Oggi le società pagano una tassa del 4% su stipendi e contributi dei lavoratori. Questa è la classica norma che deprime l'occupazione.

11. OBBLIGO DI STABILIRE PER LEGGE L'INDIPENDENZA ENERGETICA DEL PAESE ENTRO 10 ANNI

Attraverso un piano energetico nazionale basato su politiche di incentivazione del risparmio energetico e sviluppo delle fonti rinnovabili: solare, eolico, ma anche biocarburanti che possono sostituire in massa benzina, gas e gasolio.

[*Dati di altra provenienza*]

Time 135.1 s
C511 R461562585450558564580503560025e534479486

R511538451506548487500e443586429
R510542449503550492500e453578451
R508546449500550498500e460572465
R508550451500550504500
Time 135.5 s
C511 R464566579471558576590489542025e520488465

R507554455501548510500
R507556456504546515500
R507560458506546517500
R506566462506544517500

12. DAZI SUI PRODOTTI PROVENIENTI DA PAESI CHE NON RISPETTANO LE NORME DI TUTELA DEI LAVORATORI

Oggi tutto viene prodotto in Asia perché costa meno. Ma le aziende di quei paesi non rispettano le norme minime di tutela dei lavoratori. Questa è concorrenza sleale nei confronti dei nostri imprenditori che rispettano le leggi. Loro, che stupidi non sono, i dazi gia’ li hanno: se un’azienda italiana vuole esportare in Cina o Brasile, deve necessariamente produrre in loco, altrimenti i suoi prodotti costerebbero il doppio a causa delle tasse sull'importazione. Ristabiliamo la concorrenza: comportiamoci come loro.

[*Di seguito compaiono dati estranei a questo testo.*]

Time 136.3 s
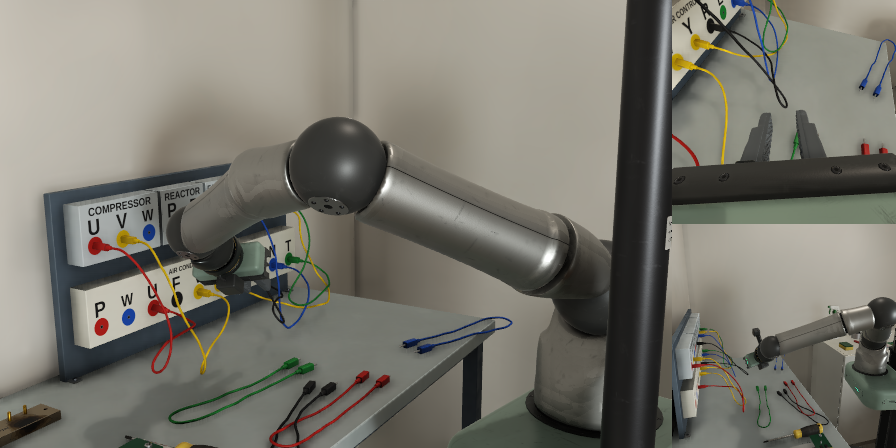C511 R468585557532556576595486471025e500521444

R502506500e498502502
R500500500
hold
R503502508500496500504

13. RINEGOZIARE IL DEBITO PUBBLICO.

L’Italia ha la pressione fiscale più alta d’Europa. Ha anche il maggior avanzo primario di bilancio (entrate – uscite esclusi gli interessi sul debito pubblico) quindi è lo stato più virtuoso dal punto di vista dei conti pubblici. Eppure il debito pubblico continua ad aumentare. Perché? Ci sono da pagare ogni anno 90 Miliardi di interessi (in aumento). Le componenti della formula del bilancio sono 1. Entrate (Tasse), 2. Uscite (sanità, scuola, stipendi P.A., pensioni, giustizia, difesa...) 3. Interessi sul Debito Pubblico. Finora i vari governi hanno aumentato le prime e diminuito le seconde. Risultato: una Nazione in ginocchio. Non sarebbe molto più semplice rinegoziare il tasso d’interesse? Ma rinegoziare con chi? Francesi, Tedeschi e altri stranieri (40%), banche (20%), fondi e assicurazioni (19%), famiglie (15%). Di certo questi soggetti preferiranno guadagnare un po’ meno, piuttosto che perdere tutto (2.000) Miliardi in caso di fallimento (sempre più vicino) della baracca.